How’s our 400,000 CV dead by February forecast looking? Well, as of this morning we’re at 388,705 dead in the U.S. so first of Feb. maybe not, but by the end of the month? Sadly, yeah, likely. As Global Death Toll Nears 2 Million As WHO Battles New Virus Strains.
Useless Distractions for the Masses
“NASA finds an alien planet with 3 suns.” No word if any daughters were seen. (rim shot)
And who was driving? So how does this happen? NHTSA says U.S. highway traffic deaths rose in 2020 due to risky driving.
Viral Video Experiment
We don’t ask you to do much, as a reader of this site. But we’re going to make an exception this morning. In the name of “science.”
Backstory here: Young – soon to be millionaire – son of Chris Tyreman, who already has his first business book out on Amazon (Reviving the Art of Innovation: Using Your Sense to Make a Dollar) (and has a net worth of $350,000 at age 16) is working on experiments involving video. Yes, that’s right, videos on YouTube.
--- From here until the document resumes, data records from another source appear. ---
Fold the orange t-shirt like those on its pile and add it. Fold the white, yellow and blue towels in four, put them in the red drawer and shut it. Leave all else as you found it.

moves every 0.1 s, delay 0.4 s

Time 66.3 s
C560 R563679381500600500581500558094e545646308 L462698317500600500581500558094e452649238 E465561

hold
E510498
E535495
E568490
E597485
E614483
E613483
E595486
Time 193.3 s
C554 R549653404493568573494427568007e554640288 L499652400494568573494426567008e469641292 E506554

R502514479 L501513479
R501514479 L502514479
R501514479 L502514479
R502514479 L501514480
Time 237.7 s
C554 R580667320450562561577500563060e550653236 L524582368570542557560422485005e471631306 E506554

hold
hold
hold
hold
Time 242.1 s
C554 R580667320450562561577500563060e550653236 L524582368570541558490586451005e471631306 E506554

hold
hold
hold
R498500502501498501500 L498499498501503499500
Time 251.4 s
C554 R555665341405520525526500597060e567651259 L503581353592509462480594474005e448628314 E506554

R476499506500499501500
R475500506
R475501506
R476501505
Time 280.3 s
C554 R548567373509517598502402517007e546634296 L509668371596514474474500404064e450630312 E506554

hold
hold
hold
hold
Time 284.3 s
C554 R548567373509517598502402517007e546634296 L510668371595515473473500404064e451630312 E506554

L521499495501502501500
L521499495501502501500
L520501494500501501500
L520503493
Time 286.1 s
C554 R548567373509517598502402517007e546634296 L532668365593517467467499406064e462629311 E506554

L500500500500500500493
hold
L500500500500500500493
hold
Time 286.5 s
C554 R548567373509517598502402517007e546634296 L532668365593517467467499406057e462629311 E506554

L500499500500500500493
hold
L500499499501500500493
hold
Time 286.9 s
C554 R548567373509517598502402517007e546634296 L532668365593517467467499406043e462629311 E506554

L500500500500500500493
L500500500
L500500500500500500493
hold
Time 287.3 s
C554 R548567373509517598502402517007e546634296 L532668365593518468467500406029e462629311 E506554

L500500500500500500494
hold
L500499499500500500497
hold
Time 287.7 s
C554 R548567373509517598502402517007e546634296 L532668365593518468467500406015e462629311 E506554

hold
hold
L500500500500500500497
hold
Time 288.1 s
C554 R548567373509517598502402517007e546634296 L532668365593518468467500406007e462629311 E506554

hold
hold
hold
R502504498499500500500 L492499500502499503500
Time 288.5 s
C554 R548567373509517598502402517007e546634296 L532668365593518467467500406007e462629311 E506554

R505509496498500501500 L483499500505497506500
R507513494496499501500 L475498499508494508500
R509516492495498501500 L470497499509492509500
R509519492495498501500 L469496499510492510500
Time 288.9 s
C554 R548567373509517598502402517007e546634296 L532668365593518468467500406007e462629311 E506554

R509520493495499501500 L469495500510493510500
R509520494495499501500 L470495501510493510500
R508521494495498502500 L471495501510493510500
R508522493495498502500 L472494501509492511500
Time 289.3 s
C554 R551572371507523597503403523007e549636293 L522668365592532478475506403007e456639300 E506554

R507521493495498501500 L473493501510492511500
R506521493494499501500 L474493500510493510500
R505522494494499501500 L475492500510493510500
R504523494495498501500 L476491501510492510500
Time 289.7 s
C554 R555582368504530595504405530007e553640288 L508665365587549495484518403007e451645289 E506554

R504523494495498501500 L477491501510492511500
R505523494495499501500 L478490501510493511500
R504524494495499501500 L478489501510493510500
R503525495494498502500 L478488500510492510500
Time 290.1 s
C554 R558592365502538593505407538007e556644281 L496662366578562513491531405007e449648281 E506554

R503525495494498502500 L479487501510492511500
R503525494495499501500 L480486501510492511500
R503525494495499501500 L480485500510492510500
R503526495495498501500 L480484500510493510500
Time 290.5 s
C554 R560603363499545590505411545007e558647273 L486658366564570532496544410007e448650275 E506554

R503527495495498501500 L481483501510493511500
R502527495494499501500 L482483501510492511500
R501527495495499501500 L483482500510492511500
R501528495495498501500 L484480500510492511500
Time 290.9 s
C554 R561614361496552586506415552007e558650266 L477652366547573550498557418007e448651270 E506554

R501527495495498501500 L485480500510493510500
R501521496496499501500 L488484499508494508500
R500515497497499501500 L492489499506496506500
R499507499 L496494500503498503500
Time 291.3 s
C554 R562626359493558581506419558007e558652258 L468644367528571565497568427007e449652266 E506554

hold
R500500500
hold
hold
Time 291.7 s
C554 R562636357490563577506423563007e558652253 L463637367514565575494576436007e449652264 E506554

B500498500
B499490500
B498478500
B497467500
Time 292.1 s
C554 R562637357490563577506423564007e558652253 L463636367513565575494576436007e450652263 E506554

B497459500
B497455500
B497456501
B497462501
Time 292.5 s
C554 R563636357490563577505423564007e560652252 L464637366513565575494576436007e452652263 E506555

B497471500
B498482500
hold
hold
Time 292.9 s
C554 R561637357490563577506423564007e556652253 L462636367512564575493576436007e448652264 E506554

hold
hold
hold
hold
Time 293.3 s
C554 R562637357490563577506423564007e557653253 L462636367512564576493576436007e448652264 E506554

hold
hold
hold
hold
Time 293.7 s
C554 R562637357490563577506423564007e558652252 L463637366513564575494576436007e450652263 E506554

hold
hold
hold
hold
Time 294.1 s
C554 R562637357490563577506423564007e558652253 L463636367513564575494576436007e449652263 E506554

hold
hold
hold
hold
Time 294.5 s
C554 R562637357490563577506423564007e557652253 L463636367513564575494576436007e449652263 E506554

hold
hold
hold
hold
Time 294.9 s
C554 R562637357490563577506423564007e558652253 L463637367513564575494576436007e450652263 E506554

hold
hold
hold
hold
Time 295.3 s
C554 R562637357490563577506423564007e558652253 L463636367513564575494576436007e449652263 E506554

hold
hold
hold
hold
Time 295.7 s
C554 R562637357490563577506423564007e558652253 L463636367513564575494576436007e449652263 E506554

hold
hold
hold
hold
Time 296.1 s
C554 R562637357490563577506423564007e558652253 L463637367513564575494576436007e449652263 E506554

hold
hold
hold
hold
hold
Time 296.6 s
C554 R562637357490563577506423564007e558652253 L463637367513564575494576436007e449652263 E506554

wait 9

Here’s how he explains the experiment:
“It started with my home schooling, and wanting to learn video editing. So to kill two birds with one stone, dad and I thought it might be cool to create some You Tube videos teaching people how to accrue wealth. From there, the idea snowballed. So here is what has come of it:
Dad then spoke to a friend of his in the US who has a very popular business site (Urbansurvival.com) and they created the idea for an interesting experiment as part of my schooling which can be done with the videos I create:
The question was posed: What does it take to create a viral video and channel on YouTube.
Purpose of the experiment:
- To give people access to information on accruing wealth, for free.
- To see if our combined resources have the ability to use the YouTube algorithm to push the video up into the main public view.
- Whether this placement will naturally lead to a viral video and channel.
We need everyone to do three things.
- Click on the video link:
- Click on the subscribe button when you get there
- Send this post to all of their friends and ask them to do the same thing, like an old fashion chain letter.”
To us, this sounds like the kind of baseline knowledge that a junior web scientist ought to be collecting, so we’re putting it out there for you to help with. Yes, we’ve both subscribed.
We’ll keep you updated on results. Maybe some next week. Besides, the video (where Judah’s dad, Chris, explains 10 reasons why a lot of people are poor rather than rich), presenting 10-good rules we try to live by. If you don’t know them already, they’re worth learning.
Off to the long weekend – Saturday Gourmet takes up teriyaki and a quest for a long-lost wine tomorrow. Sunday ShopTalk works on cheaply installing solar panels. Monday? Market’s closed, so non-destructive pillow testing is in the running. But, let’s see what the news flow looks like. May be a really short column…
Write when you get a round tuitt. Usually found near left-hand sky clamps.